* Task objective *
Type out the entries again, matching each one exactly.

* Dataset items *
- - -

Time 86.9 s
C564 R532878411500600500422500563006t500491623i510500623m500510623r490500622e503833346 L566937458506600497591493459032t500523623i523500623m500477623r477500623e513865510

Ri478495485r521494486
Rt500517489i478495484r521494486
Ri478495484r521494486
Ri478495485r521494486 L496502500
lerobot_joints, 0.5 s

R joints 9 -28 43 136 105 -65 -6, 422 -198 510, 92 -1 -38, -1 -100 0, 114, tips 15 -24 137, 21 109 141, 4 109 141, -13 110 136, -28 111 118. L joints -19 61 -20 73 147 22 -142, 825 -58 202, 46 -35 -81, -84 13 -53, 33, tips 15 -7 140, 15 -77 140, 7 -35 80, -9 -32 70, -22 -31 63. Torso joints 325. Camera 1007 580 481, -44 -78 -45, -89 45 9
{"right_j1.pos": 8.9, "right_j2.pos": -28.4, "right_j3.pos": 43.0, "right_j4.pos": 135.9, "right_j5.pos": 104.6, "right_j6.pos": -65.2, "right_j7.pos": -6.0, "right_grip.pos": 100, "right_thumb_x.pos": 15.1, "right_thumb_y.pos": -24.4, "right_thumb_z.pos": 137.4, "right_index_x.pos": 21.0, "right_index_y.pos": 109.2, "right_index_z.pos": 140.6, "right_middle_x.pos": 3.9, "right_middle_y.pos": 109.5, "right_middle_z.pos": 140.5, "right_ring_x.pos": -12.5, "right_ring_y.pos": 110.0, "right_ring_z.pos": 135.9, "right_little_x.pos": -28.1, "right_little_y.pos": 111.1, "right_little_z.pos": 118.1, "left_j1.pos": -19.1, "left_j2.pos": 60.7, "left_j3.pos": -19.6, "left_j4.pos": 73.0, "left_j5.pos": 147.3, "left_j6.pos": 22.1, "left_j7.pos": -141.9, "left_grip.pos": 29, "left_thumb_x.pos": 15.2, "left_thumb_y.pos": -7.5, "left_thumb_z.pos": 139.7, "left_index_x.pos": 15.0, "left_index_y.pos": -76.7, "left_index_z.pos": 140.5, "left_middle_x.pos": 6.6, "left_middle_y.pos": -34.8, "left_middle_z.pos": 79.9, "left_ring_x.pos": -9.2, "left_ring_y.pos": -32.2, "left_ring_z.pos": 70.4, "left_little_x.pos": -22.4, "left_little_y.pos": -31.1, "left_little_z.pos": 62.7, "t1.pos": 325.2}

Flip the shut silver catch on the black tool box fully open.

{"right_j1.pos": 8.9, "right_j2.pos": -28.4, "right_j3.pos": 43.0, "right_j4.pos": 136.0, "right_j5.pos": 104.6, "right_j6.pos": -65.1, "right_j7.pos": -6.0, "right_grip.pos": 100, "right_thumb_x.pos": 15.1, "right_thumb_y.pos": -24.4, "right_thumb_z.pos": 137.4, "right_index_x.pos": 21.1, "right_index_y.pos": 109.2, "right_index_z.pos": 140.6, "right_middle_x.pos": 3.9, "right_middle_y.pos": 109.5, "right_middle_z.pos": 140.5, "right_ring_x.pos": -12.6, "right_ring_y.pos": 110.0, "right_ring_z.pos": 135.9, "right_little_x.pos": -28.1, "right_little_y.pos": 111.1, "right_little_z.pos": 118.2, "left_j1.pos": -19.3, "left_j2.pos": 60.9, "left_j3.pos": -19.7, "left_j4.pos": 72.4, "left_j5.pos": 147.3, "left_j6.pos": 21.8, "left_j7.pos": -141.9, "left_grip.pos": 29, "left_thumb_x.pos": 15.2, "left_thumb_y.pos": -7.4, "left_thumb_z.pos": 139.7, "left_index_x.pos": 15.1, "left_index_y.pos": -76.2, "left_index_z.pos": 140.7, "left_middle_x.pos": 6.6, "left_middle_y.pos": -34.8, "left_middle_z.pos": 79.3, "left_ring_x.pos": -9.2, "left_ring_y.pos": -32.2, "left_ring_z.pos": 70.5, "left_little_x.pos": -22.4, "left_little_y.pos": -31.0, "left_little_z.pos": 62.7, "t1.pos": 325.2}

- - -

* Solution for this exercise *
Time 86.9 s
C564 R532878411500600500422500563006t500491623i510500623m500510623r490500622e503833346 L566937458506600497591493459032t500523623i523500623m500477623r477500623e513865510

Ri478495485r521494486
Rt500517489i478495484r521494486
Ri478495484r521494486
Ri478495485r521494486 L496502500
lerobot_joints, 0.5 s

R joints 9 -28 43 136 105 -65 -6, 422 -198 510, 92 -1 -38, -1 -100 0, 114, tips 15 -24 137, 21 109 141, 4 109 141, -13 110 136, -28 111 118. L joints -19 61 -20 73 147 22 -142, 825 -58 202, 46 -35 -81, -84 13 -53, 33, tips 15 -7 140, 15 -77 140, 7 -35 80, -9 -32 70, -22 -31 63. Torso joints 325. Camera 1007 580 481, -44 -78 -45, -89 45 9
{"right_j1.pos": 8.9, "right_j2.pos": -28.4, "right_j3.pos": 43.0, "right_j4.pos": 135.9, "right_j5.pos": 104.6, "right_j6.pos": -65.2, "right_j7.pos": -6.0, "right_grip.pos": 100, "right_thumb_x.pos": 15.1, "right_thumb_y.pos": -24.4, "right_thumb_z.pos": 137.4, "right_index_x.pos": 21.0, "right_index_y.pos": 109.2, "right_index_z.pos": 140.6, "right_middle_x.pos": 3.9, "right_middle_y.pos": 109.5, "right_middle_z.pos": 140.5, "right_ring_x.pos": -12.5, "right_ring_y.pos": 110.0, "right_ring_z.pos": 135.9, "right_little_x.pos": -28.1, "right_little_y.pos": 111.1, "right_little_z.pos": 118.1, "left_j1.pos": -19.1, "left_j2.pos": 60.7, "left_j3.pos": -19.6, "left_j4.pos": 73.0, "left_j5.pos": 147.3, "left_j6.pos": 22.1, "left_j7.pos": -141.9, "left_grip.pos": 29, "left_thumb_x.pos": 15.2, "left_thumb_y.pos": -7.5, "left_thumb_z.pos": 139.7, "left_index_x.pos": 15.0, "left_index_y.pos": -76.7, "left_index_z.pos": 140.5, "left_middle_x.pos": 6.6, "left_middle_y.pos": -34.8, "left_middle_z.pos": 79.9, "left_ring_x.pos": -9.2, "left_ring_y.pos": -32.2, "left_ring_z.pos": 70.4, "left_little_x.pos": -22.4, "left_little_y.pos": -31.1, "left_little_z.pos": 62.7, "t1.pos": 325.2}

Flip the shut silver catch on the black tool box fully open.

{"right_j1.pos": 8.9, "right_j2.pos": -28.4, "right_j3.pos": 43.0, "right_j4.pos": 136.0, "right_j5.pos": 104.6, "right_j6.pos": -65.1, "right_j7.pos": -6.0, "right_grip.pos": 100, "right_thumb_x.pos": 15.1, "right_thumb_y.pos": -24.4, "right_thumb_z.pos": 137.4, "right_index_x.pos": 21.1, "right_index_y.pos": 109.2, "right_index_z.pos": 140.6, "right_middle_x.pos": 3.9, "right_middle_y.pos": 109.5, "right_middle_z.pos": 140.5, "right_ring_x.pos": -12.6, "right_ring_y.pos": 110.0, "right_ring_z.pos": 135.9, "right_little_x.pos": -28.1, "right_little_y.pos": 111.1, "right_little_z.pos": 118.2, "left_j1.pos": -19.3, "left_j2.pos": 60.9, "left_j3.pos": -19.7, "left_j4.pos": 72.4, "left_j5.pos": 147.3, "left_j6.pos": 21.8, "left_j7.pos": -141.9, "left_grip.pos": 29, "left_thumb_x.pos": 15.2, "left_thumb_y.pos": -7.4, "left_thumb_z.pos": 139.7, "left_index_x.pos": 15.1, "left_index_y.pos": -76.2, "left_index_z.pos": 140.7, "left_middle_x.pos": 6.6, "left_middle_y.pos": -34.8, "left_middle_z.pos": 79.3, "left_ring_x.pos": -9.2, "left_ring_y.pos": -32.2, "left_ring_z.pos": 70.5, "left_little_x.pos": -22.4, "left_little_y.pos": -31.0, "left_little_z.pos": 62.7, "t1.pos": 325.2}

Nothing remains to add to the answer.